Here’s what I found online about Sucanat…
Sucanat is non-refined cane sugar that has not had the molasses removed from it like refined white sugar. Unlike regular brown sugar, sucanat is grainy instead of crystalline. Sucanat is darker in color than other cane juice crystals and tends to have some of the bitter molasses flavor.
This is so encouraging….I love it! We have a little boy who has severe allergies and we have really learned how to not only “get by” but to embrace his situation and turn it into a positive for our whole family! We now eat tons of whole foods that don’t require label reading as well as other whole foods that are healthier for all of us. He used to even have terrible intolerances that gave him awful eczema but thankfully his Belly Boost chewable probiotic has really made him so much better. He can now eat lots more foods that he once could not tolerate and his skin looks and feels great too!

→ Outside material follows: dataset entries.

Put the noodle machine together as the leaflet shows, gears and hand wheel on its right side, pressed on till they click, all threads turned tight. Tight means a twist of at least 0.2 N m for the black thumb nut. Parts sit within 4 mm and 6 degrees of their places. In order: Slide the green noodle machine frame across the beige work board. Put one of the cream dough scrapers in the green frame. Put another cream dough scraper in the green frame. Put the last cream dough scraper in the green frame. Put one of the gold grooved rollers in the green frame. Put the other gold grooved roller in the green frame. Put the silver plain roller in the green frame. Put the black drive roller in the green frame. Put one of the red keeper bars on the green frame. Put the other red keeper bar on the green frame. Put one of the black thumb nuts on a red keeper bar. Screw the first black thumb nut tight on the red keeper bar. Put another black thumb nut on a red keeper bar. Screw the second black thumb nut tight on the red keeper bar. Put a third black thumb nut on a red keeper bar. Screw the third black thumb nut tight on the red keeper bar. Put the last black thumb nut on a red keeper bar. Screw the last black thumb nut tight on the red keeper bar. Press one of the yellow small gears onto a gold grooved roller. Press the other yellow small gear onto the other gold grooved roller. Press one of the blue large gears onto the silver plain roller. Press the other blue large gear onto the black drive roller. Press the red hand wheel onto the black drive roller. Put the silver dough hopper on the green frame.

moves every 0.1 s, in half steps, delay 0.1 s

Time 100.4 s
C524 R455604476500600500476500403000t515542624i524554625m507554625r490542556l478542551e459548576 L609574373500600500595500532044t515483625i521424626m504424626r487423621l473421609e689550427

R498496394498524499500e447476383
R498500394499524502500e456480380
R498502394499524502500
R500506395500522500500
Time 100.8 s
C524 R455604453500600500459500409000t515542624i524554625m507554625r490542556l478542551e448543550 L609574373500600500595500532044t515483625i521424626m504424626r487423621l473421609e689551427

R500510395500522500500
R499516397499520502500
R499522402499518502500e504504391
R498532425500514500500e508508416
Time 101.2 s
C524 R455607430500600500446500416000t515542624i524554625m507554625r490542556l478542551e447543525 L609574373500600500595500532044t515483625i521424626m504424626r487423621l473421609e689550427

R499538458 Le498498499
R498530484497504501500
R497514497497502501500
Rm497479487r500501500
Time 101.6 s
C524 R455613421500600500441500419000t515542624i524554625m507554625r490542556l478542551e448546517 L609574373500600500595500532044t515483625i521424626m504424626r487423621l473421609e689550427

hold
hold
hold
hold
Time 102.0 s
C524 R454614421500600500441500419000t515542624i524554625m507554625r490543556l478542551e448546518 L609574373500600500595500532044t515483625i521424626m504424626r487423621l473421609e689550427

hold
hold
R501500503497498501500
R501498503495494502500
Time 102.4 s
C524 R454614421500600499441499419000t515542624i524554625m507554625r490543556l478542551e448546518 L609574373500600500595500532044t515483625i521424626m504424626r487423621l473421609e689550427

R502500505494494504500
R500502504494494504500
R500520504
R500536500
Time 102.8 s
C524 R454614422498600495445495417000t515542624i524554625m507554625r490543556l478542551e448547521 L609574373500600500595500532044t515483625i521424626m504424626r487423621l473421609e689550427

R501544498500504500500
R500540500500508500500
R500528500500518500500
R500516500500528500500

We do still avoid actual allergens, but we are so thankful for all that we have learned so far about how to eat!
Thanks so much for dedicating an entire part of your site for allergies and budgeting!!
I have severe allergies to seafood, shellfish, crustaceans, etc. (everything in the ocean except for salt and seaweed) and carry an epi-pen around with me. I also have severe lactose intolerance to the point that I once had to go to the hospital due to bleeding.
As a college student, it’s really really tough to eat on a budget with a lot of dietary restrictions that won’t kill me or put me in the hospital. All the ideas are very helpful and I’ve already printed out that Silk coupon to use tonight.